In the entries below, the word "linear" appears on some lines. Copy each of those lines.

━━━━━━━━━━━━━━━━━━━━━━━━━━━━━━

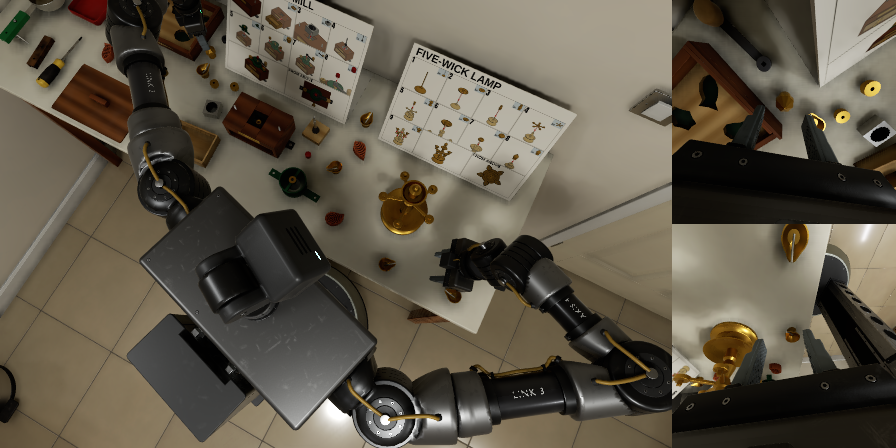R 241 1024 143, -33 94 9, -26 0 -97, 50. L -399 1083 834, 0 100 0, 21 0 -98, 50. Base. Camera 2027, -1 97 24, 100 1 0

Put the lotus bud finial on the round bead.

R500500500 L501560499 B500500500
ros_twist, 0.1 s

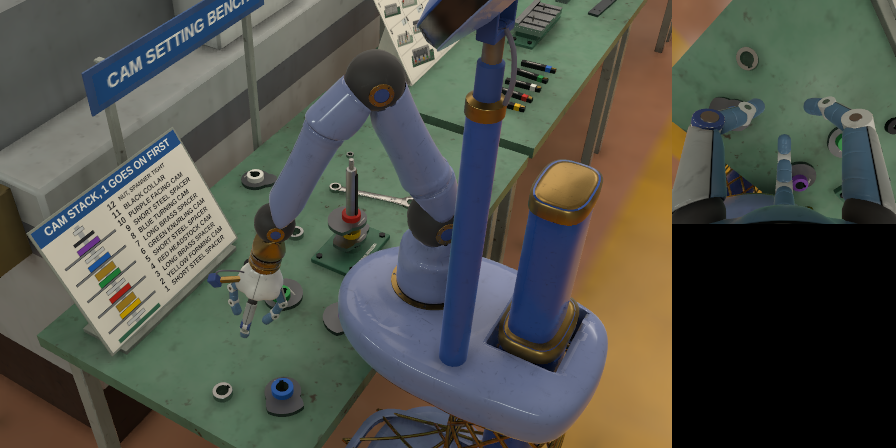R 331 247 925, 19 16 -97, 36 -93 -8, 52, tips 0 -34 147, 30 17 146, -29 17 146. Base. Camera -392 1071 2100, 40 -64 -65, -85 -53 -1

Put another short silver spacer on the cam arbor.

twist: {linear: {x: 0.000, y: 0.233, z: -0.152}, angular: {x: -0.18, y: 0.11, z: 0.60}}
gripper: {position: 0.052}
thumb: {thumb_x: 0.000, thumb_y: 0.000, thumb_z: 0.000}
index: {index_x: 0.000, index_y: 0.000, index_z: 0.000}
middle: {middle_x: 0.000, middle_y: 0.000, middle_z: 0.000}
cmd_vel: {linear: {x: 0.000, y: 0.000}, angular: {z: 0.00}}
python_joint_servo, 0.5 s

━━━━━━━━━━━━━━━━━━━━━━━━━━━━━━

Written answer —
twist: {linear: {x: 0.000, y: 0.233, z: -0.152}, angular: {x: -0.18, y: 0.11, z: 0.60}}
cmd_vel: {linear: {x: 0.000, y: 0.000}, angular: {z: 0.00}}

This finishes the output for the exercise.